Sun Haoqi, Jia Jian, Goparaju Balaji, Huang Guang-Bin, Sourina Olga, Bianchi Matt Travis, Westover M Brandon
Energy Research Institute @ NTU, Interdisciplinary Graduate School, Nanyang Technological University, 639798, Singapore.
Fraunhofer IDM @ NTU, Nanyang Technological University, 639798, Singapore.
Sleep. 2017 Oct 1;40(10). doi: 10.1093/sleep/zsx139.
Automated sleep staging has been previously limited by a combination of clinical and physiological heterogeneity. Both factors are in principle addressable with large data sets that enable robust calibration. However, the impact of sample size remains uncertain. The objectives are to investigate the extent to which machine learning methods can approximate the performance of human scorers when supplied with sufficient training cases and to investigate how staging performance depends on the number of training patients, contextual information, model complexity, and imbalance between sleep stage proportions.

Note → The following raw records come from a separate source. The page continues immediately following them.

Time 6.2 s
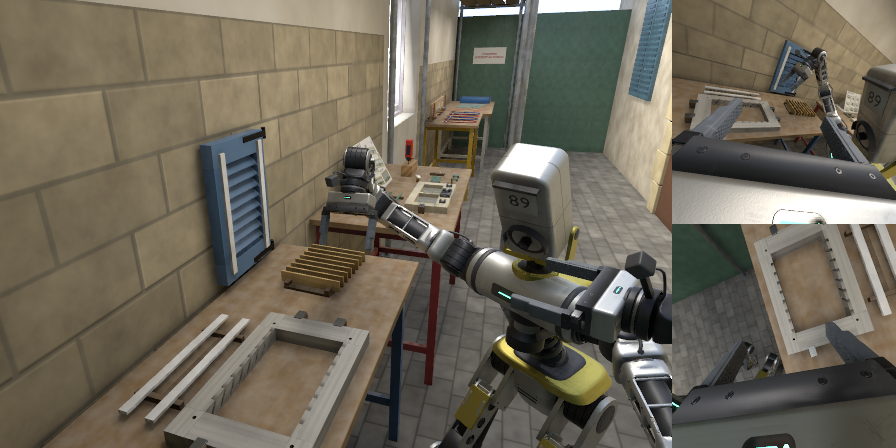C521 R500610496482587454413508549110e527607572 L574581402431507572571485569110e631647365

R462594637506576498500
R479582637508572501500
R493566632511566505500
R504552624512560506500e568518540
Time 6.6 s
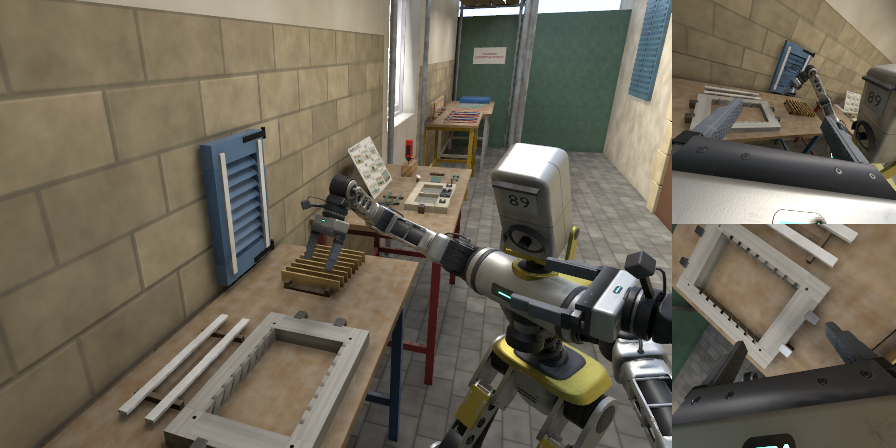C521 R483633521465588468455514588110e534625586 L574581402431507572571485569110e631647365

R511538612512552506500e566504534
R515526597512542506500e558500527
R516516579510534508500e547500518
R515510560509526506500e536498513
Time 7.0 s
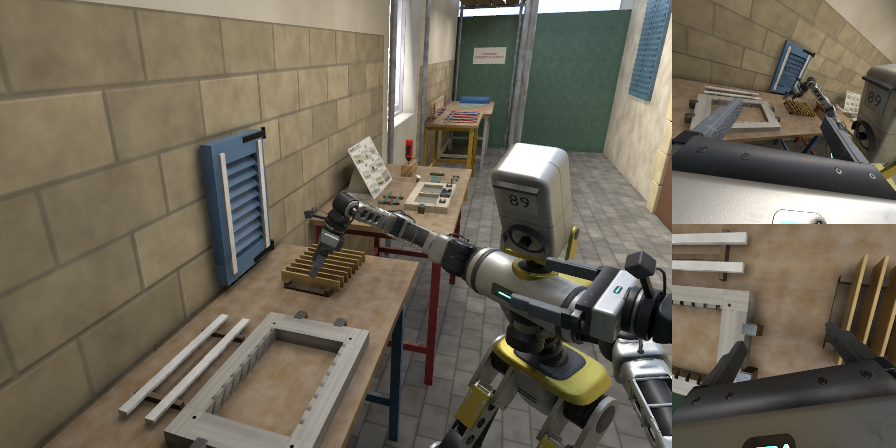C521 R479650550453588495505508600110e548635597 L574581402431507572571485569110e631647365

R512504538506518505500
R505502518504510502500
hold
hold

A total of 102 features were extracted from six electroencephalography (EEG) channels in routine polysomnography. Two thousand nights were partitioned into equal (n = 1000) training and testing sets for validation. We used epoch-by-epoch Cohen's kappa statistics to measure the agreement between classifier output and human scorer according to American Academy of Sleep Medicine scoring criteria.
Epoch-by-epoch Cohen's kappa improved with increasing training EEG recordings until saturation occurred (n = ~300). The kappa value was further improved by accounting for contextual (temporal) information, increasing model complexity, and adjusting the model training procedure to account for the imbalance of stage proportions. The final kappa on the testing set was 0.68. Testing on more EEG recordings leads to kappa estimates with lower variance.
Training with a large data set enables automated sleep staging that compares favorably with human scorers. Because testing was performed on a large and heterogeneous data set, the performance estimate has low variance and is likely to generalize broadly.
自动睡眠分期此前受到临床和生理异质性的限制。原则上,这两个因素都可以通过能够进行稳健校准的大数据集来解决。然而,样本量的影响仍不确定。目的是研究在提供足够的训练病例时,机器学习方法能够在多大程度上接近人类评分者的表现,并研究分期表现如何取决于训练患者的数量、背景信息、模型复杂性以及睡眠阶段比例之间的不平衡。
从常规多导睡眠图的六个脑电图(EEG)通道中提取了总共102个特征。将两千个夜晚分成相等的(n = 1000)训练集和测试集进行验证。我们根据美国睡眠医学学会的评分标准,使用逐时段的科恩kappa统计量来衡量分类器输出与人类评分者之间的一致性。
逐时段的科恩kappa随着训练EEG记录数量的增加而提高,直到出现饱和(n = ~300)。通过考虑背景(时间)信息、增加模型复杂性以及调整模型训练程序以考虑阶段比例的不平衡,kappa值进一步提高。测试集上的最终kappa为0.68。对更多EEG记录进行测试会导致kappa估计值的方差更低。
使用大数据集进行训练能够实现与人类评分者相比具有优势的自动睡眠分期。由于测试是在一个大型且异质的数据集上进行的,性能估计的方差较低,并且可能具有广泛的通用性。